J’aimerais que Monsieur le Surintendant m’explique
comment on s’y prend pour dépenser encore quand on est déjà endetté jusqu’au
cou…
Mazarin
: Quand on est un simple mortel, bien
sûr, et qu’on est couvert de dettes, on va en prison. Mais l’Etat… L’Etat, lui,
c’est différent. On ne peut pas jeter l’Etat en prison. Alors, il continue, il
creuse la dette ! Tous les Etats font ça.
Colbert
: Ah oui ? Vous croyez ? Cependant, il
nous faut de l’argent. Et comment en trouver quand on a déjà créé tous les
impôts imaginables ?
Mazarin
: On en crée d’autres.
Colbert
: Nous ne pouvons pas taxer les pauvres
plus qu’ils ne le sont déjà.
Mazarin
: Oui, c’est impossible.
Colbert
: Alors, les riches ?
Mazarin
: Les riches, non plus. Ils ne
dépenseraient plus. Un riche qui dépense fait vivre des centaines de pauvres.
Colbert
: Alors, comment fait-on ?
Mazarin
: Colbert, tu raisonnes comme un fromage
(comme un pot de chambre sous le derrière d'un malade) ! Il y a quantité de
gens qui sont entre les deux, ni pauvres, ni riches… Des Français qui
travaillent, rêvant d’être riches et redoutant d’être pauvres ! C’est ceux-là
que nous devons taxer, encore plus, toujours plus ! Ceux là ! Plus tu leur prends, plus ils travaillent pour
compenser…C’est un réservoir inépuisable.
Incroyable,
n’est-il pas !?… Quel visionnaire ce Mazarin ! Et dire que cet échange d’une surprenante
actualité a eu lieu il y a 4 siècles… Oui. Sauf qu’en regardant de plus près
cette conversation prétendue ‘historique’, un doute s’installe. Très vite, ce
dialogue va faire le tour du web et devenir l’objet de discussions infinies,
jusque sur le forum du célèbre site HoaxBuster (dénicheur informatique de
canulars et rumeurs de tout poil). Historiens,
linguistes, journalistes, blogueurs, tout le monde va s’en mêler. Le
département ‘Civilisation’ de la bibliothèque de Lyon relève par exemple une série d’éléments
stylistiques propres à notre époque (l’expression ‘comme un fromage’

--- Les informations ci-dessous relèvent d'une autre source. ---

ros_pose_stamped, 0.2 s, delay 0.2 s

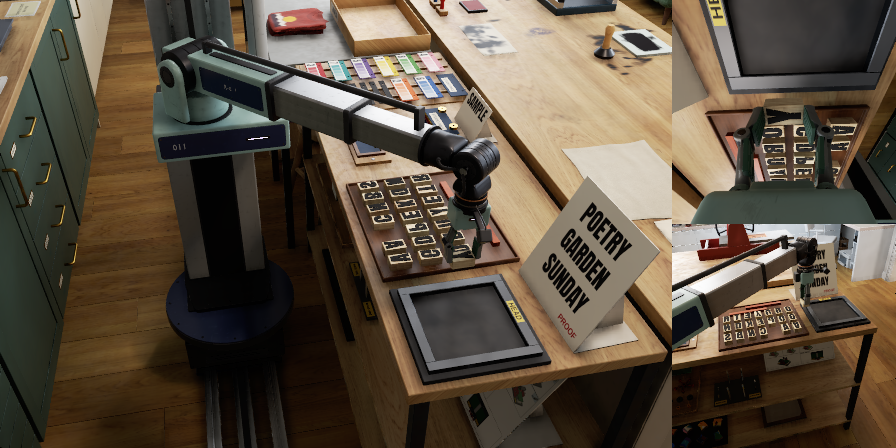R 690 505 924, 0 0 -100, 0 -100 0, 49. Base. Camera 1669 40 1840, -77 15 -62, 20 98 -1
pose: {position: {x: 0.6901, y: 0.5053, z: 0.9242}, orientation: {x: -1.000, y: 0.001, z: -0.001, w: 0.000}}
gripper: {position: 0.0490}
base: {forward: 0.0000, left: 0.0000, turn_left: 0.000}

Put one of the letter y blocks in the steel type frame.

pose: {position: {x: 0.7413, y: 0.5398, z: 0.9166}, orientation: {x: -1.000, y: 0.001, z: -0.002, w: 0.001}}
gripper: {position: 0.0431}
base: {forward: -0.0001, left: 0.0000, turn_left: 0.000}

n’appartient pas au vocabulaire actif des Français du 17ème siècle).
Des historiens indiquent que la classe moyenne n’étaient pas aussi importante à
l’époque de ce cher Mazarin qu’aujourd'hui.

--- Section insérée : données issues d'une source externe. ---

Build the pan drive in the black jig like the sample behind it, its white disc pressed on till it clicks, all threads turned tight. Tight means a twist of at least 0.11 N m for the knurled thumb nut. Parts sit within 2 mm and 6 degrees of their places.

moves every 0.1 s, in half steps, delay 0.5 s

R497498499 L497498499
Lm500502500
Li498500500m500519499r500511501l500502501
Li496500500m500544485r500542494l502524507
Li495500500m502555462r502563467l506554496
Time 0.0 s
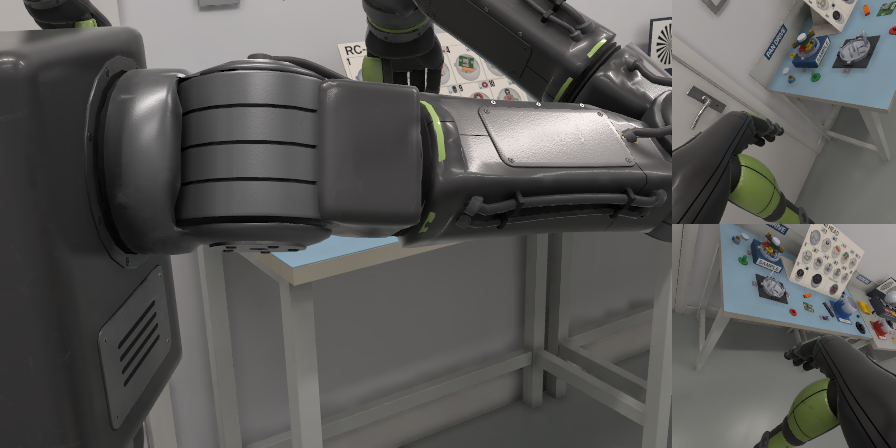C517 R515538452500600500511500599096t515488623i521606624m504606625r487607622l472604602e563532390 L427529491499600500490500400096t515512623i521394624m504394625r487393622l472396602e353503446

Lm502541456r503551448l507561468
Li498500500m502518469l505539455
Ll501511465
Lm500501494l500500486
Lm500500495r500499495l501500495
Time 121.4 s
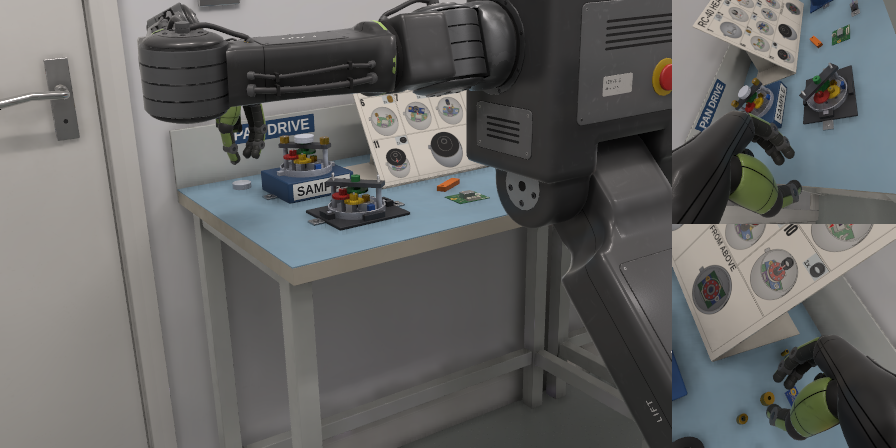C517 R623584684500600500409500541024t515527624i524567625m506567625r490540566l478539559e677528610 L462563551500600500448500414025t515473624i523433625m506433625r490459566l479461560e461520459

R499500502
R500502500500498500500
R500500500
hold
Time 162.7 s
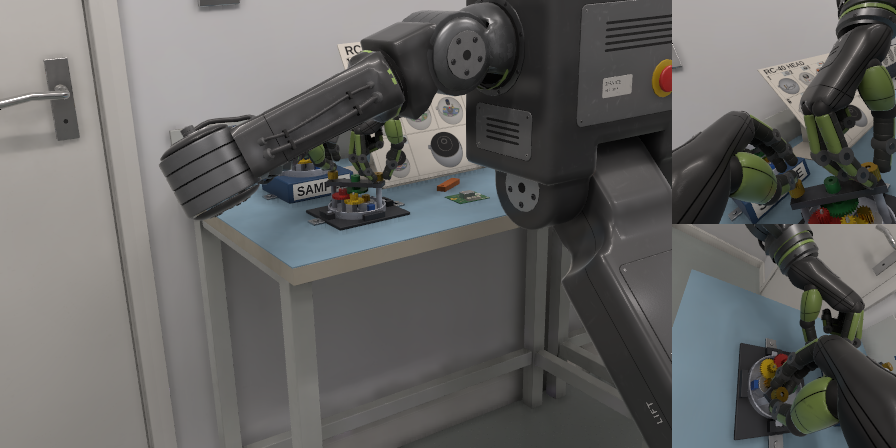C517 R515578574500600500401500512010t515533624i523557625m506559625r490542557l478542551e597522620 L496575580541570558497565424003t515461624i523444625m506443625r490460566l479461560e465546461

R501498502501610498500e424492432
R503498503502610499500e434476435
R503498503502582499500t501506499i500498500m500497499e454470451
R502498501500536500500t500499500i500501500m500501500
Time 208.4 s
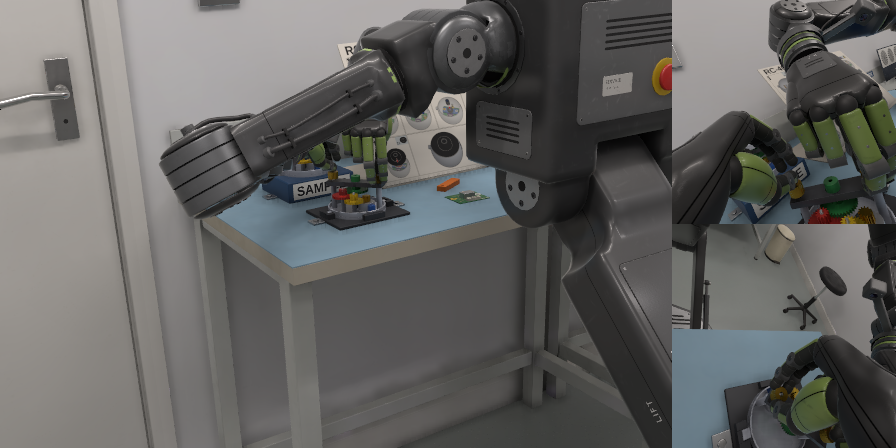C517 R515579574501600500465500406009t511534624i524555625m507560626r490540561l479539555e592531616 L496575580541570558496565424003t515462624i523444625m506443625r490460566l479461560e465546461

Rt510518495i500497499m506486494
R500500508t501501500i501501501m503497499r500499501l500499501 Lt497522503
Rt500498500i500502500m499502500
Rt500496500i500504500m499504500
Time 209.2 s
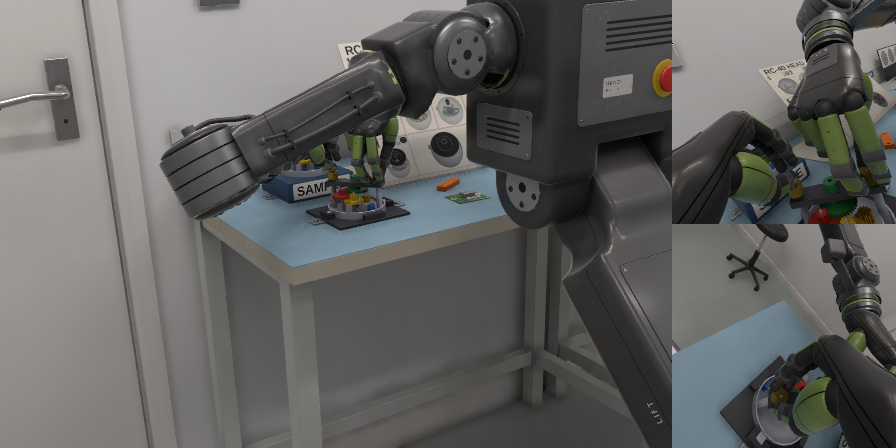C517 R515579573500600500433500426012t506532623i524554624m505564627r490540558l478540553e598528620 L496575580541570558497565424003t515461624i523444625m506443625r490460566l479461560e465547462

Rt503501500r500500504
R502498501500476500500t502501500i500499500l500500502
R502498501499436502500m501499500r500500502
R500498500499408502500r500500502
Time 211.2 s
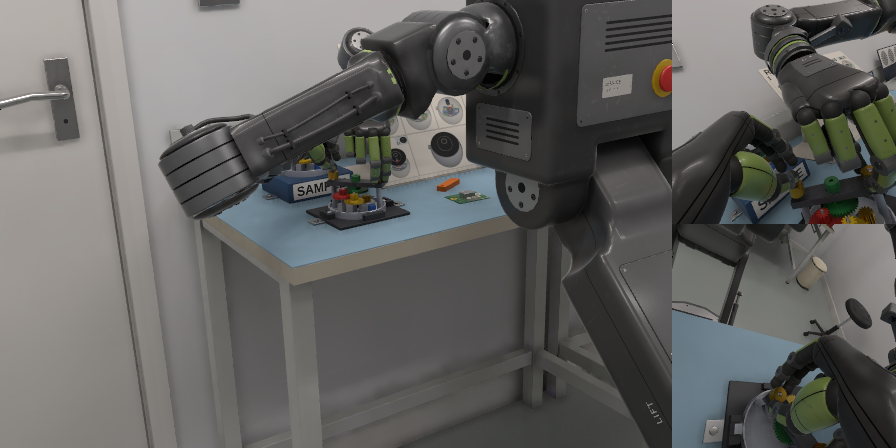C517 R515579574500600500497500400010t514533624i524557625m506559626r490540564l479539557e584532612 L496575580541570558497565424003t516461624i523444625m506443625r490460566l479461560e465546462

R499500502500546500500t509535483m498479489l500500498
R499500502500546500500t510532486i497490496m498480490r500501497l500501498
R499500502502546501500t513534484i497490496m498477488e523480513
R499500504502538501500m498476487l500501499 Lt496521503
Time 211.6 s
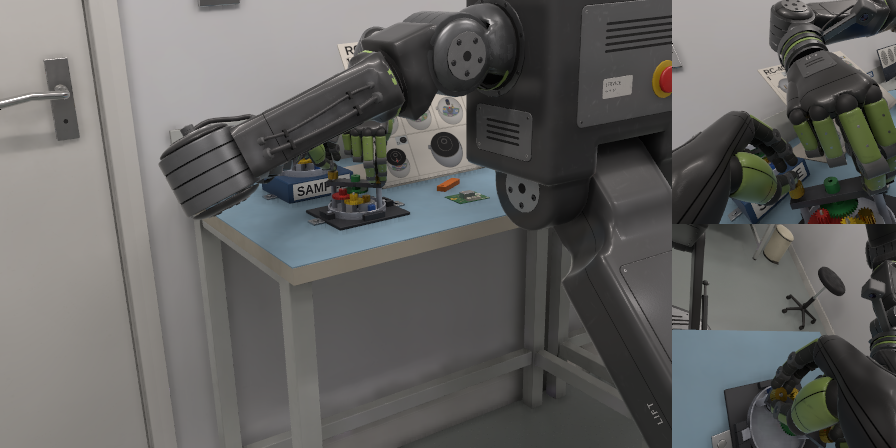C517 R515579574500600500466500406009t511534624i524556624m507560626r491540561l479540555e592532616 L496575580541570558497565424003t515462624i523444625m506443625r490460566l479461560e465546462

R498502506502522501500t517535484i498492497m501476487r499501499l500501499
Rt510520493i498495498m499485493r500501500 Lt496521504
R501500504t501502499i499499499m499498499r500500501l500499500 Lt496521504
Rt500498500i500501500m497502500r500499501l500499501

D’autres, par contre, soutiennent que ce
dialogue inspirera 300 ans plus tard à
un certain Karl Marx cette maxime : « La politique des riches
consiste à se servir des pauvres pour appauvrir ceux qui le sont moins ».
Enfin, dans la presse, on se range volontiers
derrière Philippe Tesson, journaliste du Figaro
qui viendra conclure, de façon cinglante, ce débat :
« Peu importent les libertés que prend Antoine
Rault avec l'Histoire. On n'est pas ici à la Sorbonne, on est au théâtre, dans
le registre et la tradition du théâtre dit historique. Il s'agit de séduire... ».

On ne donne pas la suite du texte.